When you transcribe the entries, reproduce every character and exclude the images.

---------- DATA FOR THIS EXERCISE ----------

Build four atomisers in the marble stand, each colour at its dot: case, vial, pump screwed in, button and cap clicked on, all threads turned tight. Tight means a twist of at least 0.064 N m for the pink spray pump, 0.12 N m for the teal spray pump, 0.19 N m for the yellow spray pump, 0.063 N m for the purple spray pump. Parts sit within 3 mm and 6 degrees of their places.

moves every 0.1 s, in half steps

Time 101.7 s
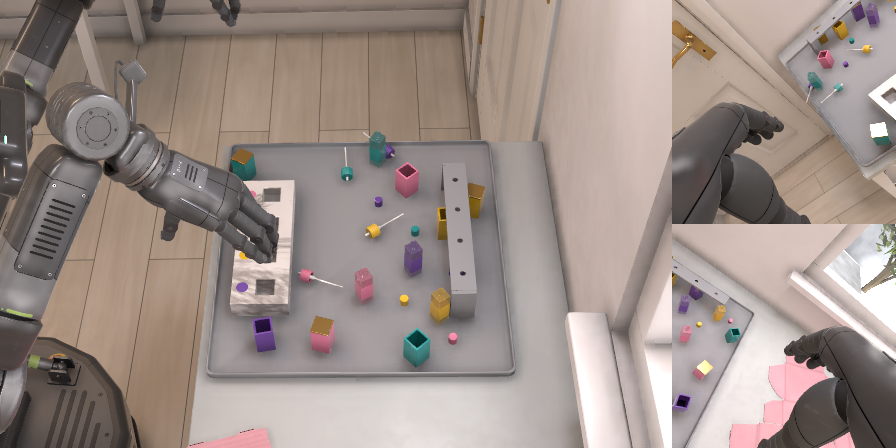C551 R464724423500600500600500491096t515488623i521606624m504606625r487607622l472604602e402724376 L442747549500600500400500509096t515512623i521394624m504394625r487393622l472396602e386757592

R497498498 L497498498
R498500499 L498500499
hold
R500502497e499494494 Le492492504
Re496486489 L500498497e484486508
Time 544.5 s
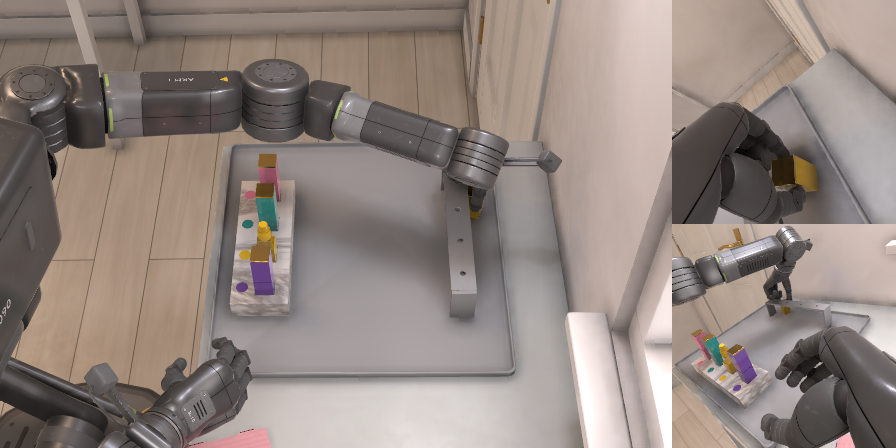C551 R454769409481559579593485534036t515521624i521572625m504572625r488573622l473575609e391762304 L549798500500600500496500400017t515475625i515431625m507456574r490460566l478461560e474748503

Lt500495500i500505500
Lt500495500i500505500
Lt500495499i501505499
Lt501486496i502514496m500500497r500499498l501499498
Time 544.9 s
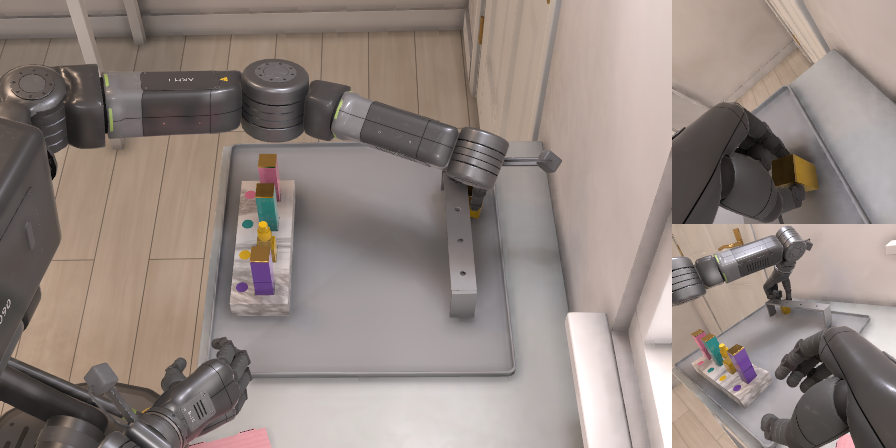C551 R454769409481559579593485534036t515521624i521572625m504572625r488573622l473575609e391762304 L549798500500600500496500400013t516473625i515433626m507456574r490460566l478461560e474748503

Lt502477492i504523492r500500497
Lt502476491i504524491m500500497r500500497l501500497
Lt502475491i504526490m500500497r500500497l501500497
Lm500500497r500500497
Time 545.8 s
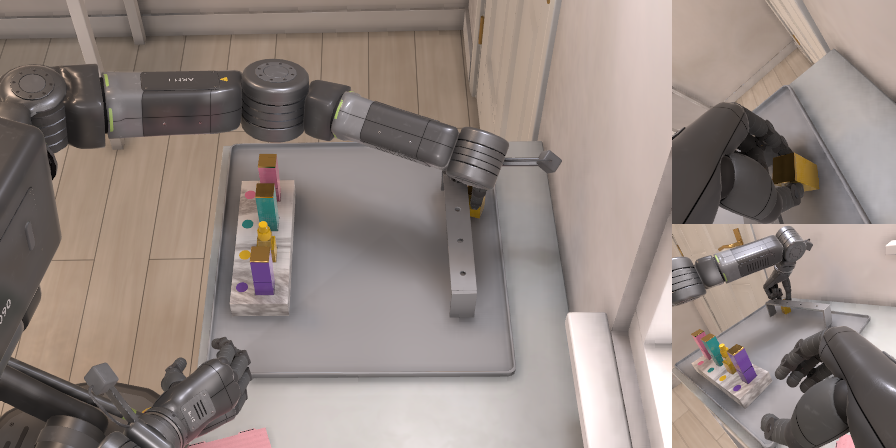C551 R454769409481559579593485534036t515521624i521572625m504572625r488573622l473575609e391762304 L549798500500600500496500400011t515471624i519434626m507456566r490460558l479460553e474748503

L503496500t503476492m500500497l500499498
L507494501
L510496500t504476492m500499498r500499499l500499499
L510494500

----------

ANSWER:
Build four atomisers in the marble stand, each colour at its dot: case, vial, pump screwed in, button and cap clicked on, all threads turned tight. Tight means a twist of at least 0.064 N m for the pink spray pump, 0.12 N m for the teal spray pump, 0.19 N m for the yellow spray pump, 0.063 N m for the purple spray pump. Parts sit within 3 mm and 6 degrees of their places.

moves every 0.1 s, in half steps

Time 101.7 s
C551 R464724423500600500600500491096t515488623i521606624m504606625r487607622l472604602e402724376 L442747549500600500400500509096t515512623i521394624m504394625r487393622l472396602e386757592

R497498498 L497498498
R498500499 L498500499
hold
R500502497e499494494 Le492492504
Re496486489 L500498497e484486508
Time 544.5 s
C551 R454769409481559579593485534036t515521624i521572625m504572625r488573622l473575609e391762304 L549798500500600500496500400017t515475625i515431625m507456574r490460566l478461560e474748503

Lt500495500i500505500
Lt500495500i500505500
Lt500495499i501505499
Lt501486496i502514496m500500497r500499498l501499498
Time 544.9 s
C551 R454769409481559579593485534036t515521624i521572625m504572625r488573622l473575609e391762304 L549798500500600500496500400013t516473625i515433626m507456574r490460566l478461560e474748503

Lt502477492i504523492r500500497
Lt502476491i504524491m500500497r500500497l501500497
Lt502475491i504526490m500500497r500500497l501500497
Lm500500497r500500497
Time 545.8 s
C551 R454769409481559579593485534036t515521624i521572625m504572625r488573622l473575609e391762304 L549798500500600500496500400011t515471624i519434626m507456566r490460558l479460553e474748503

L503496500t503476492m500500497l500499498
L507494501
L510496500t504476492m500499498r500499499l500499499
L510494500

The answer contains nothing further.